Driving technology forward
Richard Mains of Mains Associates, who works with the NASA Flight Opportunities Program that funds experiments on suborbital vehicles, said these new spaceships are driving technology development at a much faster rate than traditional NASA programs tend to do.
"I think what's actually going on here with these reusable suborbital launch vehicles is kind of a whole new paradigm where you're not putting a payload up on the space station for six months," Mains said. "And these vehicles aren't that big. But they are flying very often, So these payloads now have to be small, smart, autonomous — very very easy to kind of activate and deactivate, reprogram, get data out of."
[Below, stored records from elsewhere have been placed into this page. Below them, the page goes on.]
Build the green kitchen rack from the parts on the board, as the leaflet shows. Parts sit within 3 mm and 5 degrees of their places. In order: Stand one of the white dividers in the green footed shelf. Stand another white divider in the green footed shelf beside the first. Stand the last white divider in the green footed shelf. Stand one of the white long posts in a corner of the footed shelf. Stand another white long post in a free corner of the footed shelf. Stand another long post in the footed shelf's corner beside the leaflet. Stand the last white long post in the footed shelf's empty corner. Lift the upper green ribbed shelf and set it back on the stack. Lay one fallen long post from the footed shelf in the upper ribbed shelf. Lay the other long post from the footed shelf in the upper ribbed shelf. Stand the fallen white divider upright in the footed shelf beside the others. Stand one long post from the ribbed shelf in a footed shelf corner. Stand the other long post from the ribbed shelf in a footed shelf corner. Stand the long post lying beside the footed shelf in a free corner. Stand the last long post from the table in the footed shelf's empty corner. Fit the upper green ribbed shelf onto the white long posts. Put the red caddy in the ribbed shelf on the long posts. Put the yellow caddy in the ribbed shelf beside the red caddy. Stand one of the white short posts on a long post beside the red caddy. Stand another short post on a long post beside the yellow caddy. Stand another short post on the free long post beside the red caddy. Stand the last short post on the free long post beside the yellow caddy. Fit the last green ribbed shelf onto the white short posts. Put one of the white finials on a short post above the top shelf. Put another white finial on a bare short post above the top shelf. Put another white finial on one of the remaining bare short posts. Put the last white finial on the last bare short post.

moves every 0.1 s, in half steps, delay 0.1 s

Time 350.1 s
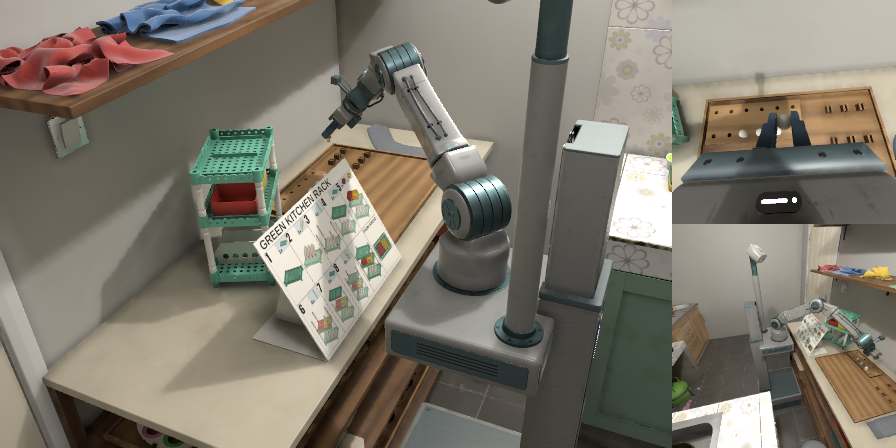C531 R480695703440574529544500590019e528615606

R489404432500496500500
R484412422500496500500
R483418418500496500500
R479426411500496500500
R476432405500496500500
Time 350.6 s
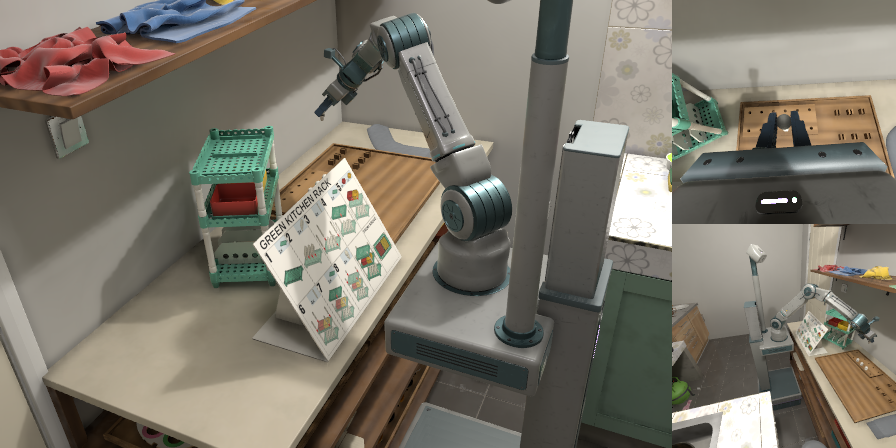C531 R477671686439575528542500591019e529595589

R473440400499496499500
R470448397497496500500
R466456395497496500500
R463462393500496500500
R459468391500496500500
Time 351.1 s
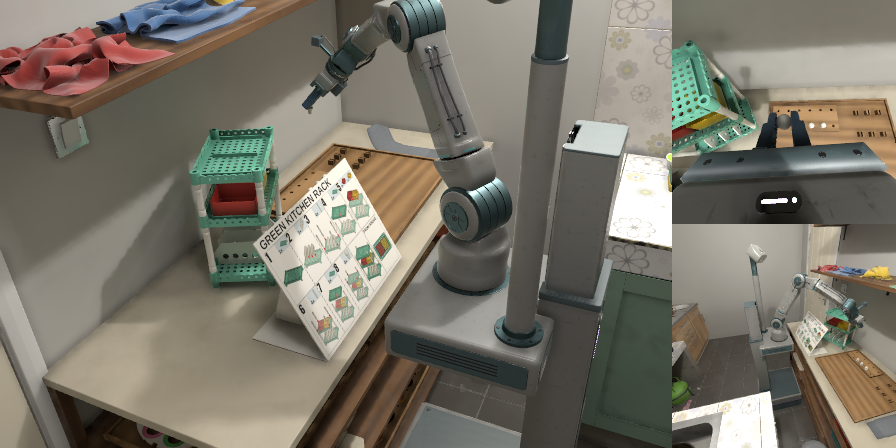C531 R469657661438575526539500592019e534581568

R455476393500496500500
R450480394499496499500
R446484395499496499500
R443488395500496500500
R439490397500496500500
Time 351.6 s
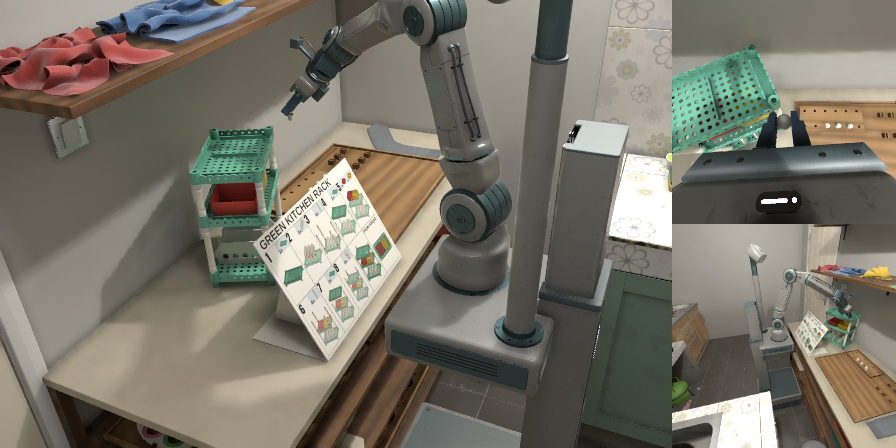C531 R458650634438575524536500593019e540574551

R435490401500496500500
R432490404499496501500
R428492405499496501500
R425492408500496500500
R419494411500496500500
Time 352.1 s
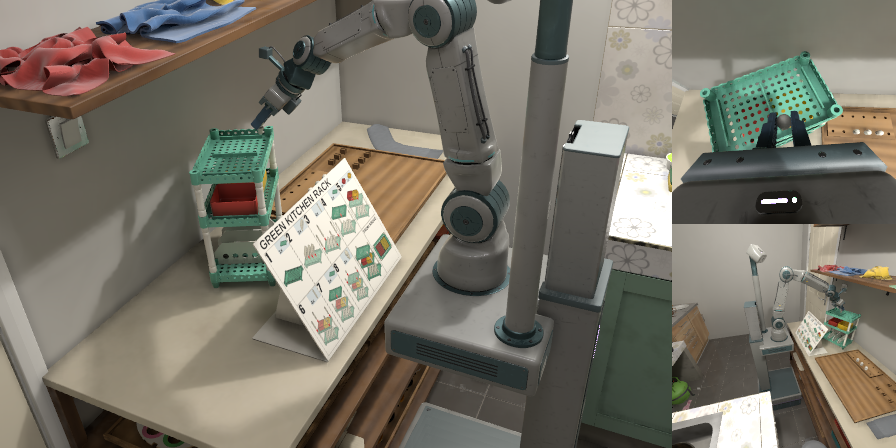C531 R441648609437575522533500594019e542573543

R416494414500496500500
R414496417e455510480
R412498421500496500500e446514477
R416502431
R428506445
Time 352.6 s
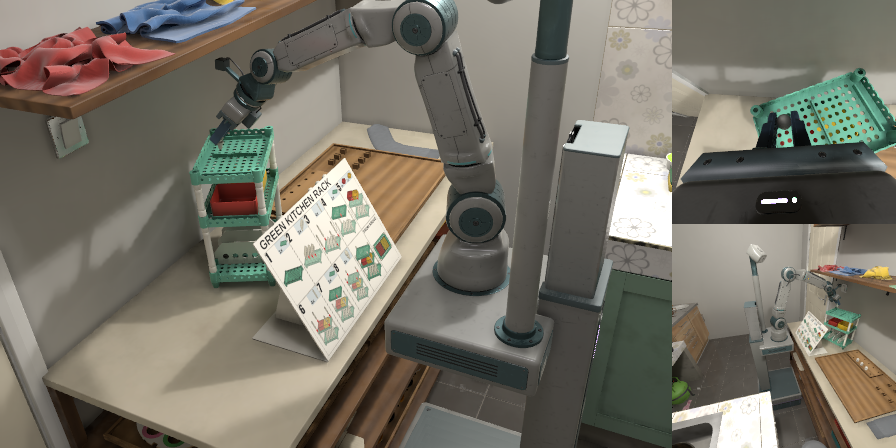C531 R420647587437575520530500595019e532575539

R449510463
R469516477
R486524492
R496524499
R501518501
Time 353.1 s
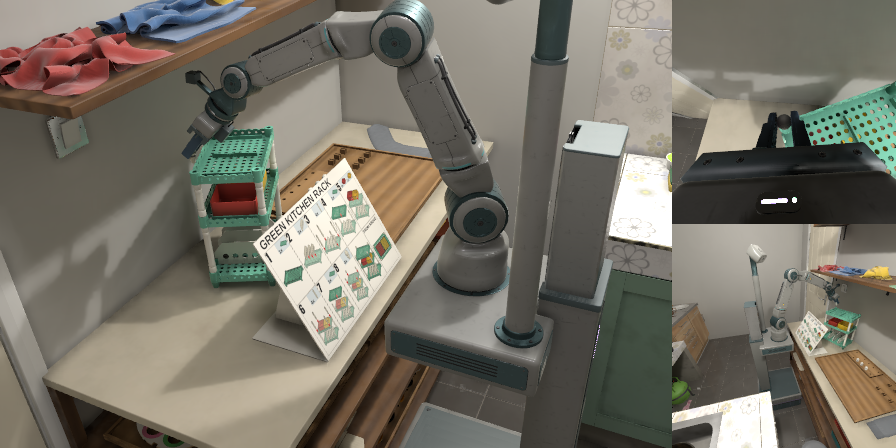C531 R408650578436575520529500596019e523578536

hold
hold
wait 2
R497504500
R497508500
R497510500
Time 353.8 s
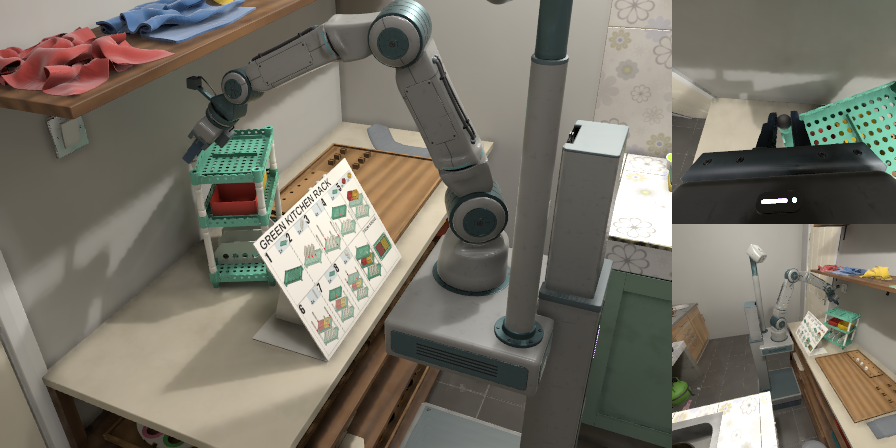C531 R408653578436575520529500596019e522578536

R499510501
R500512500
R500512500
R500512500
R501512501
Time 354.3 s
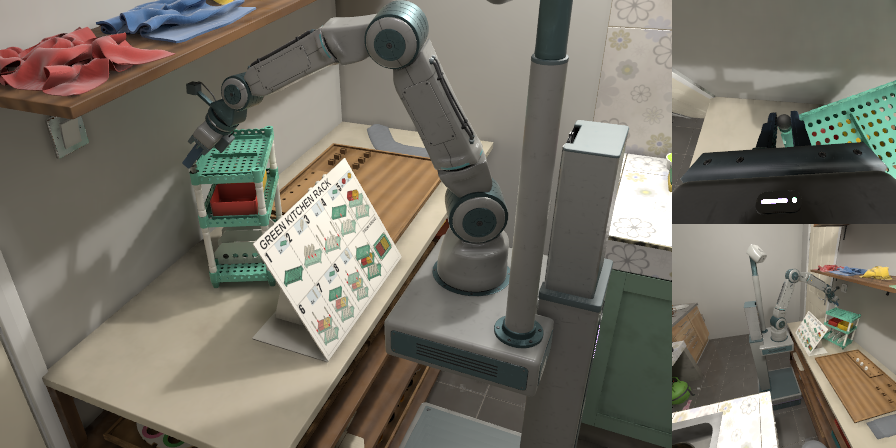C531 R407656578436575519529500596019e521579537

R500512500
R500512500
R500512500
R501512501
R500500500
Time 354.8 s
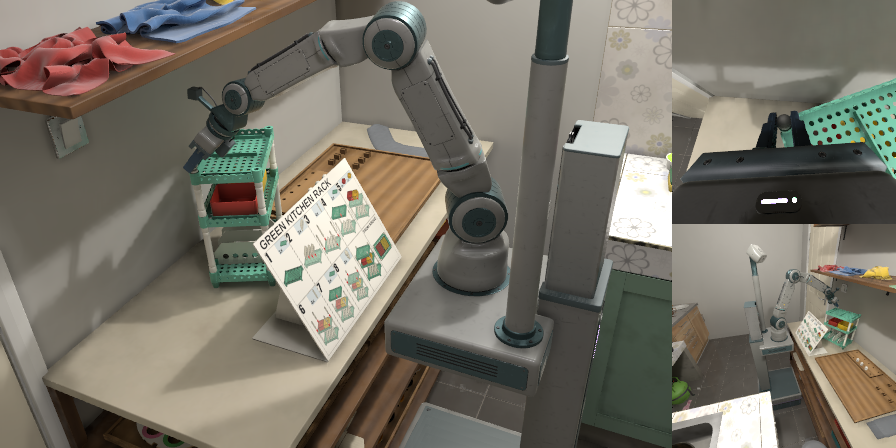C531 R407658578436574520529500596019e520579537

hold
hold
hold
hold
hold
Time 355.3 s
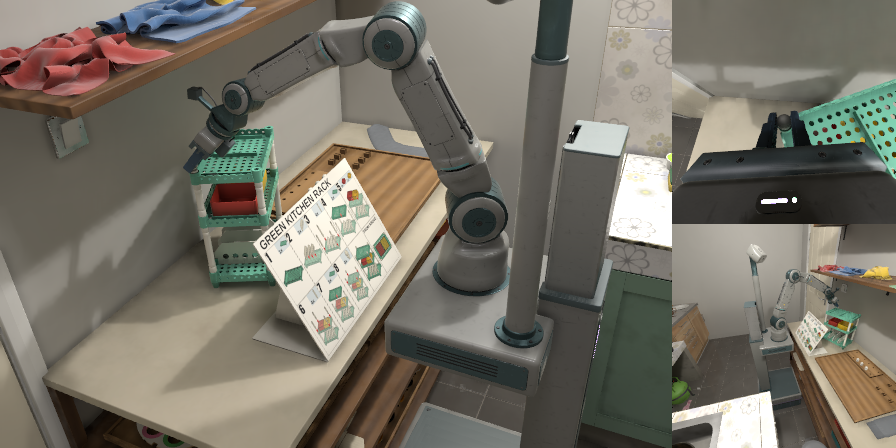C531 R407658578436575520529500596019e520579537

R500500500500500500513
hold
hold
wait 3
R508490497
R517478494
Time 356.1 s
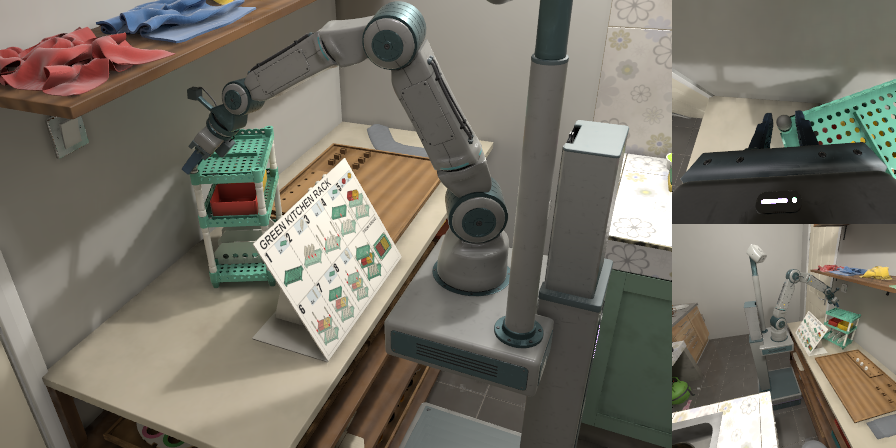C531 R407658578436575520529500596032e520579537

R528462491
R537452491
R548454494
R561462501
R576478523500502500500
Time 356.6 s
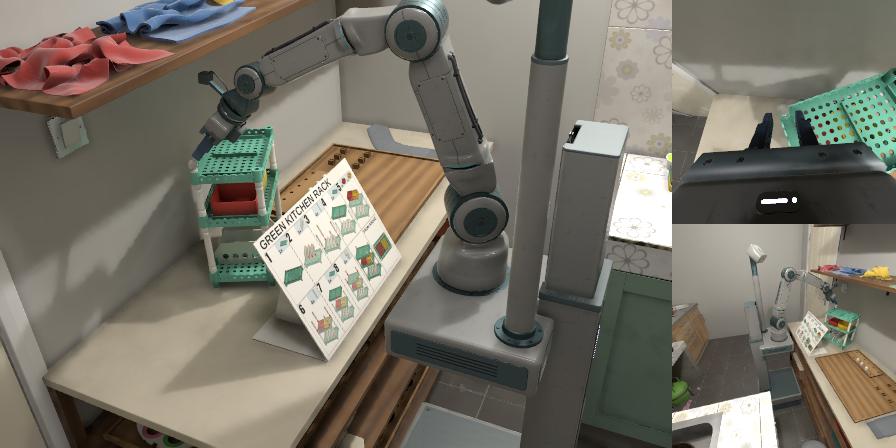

"I see all of that driving technology in a very, very interesting fashion," Mains added, mentioning the emergence of open-source platforms as another powerful driver. "So I'm very excited about what I've heard here."
Silicon Valley was a perfect location to hold the workshop given that it's at the leading edge of technology development, Mains said.
Wright said he was extremely pleased with the workshop, which sold all of its 95 tickets and had a waiting list on Saturday morning.
"I think it's gone very well," Wright said. "It's really been a great turnout. It's been very exciting for everyone here. The people from the NASA Flight Opportunities program were very excited about this. XCOR was very excited about this."
Wright says he hopes to conduct five or six additional workshops in cities across the country over the next year.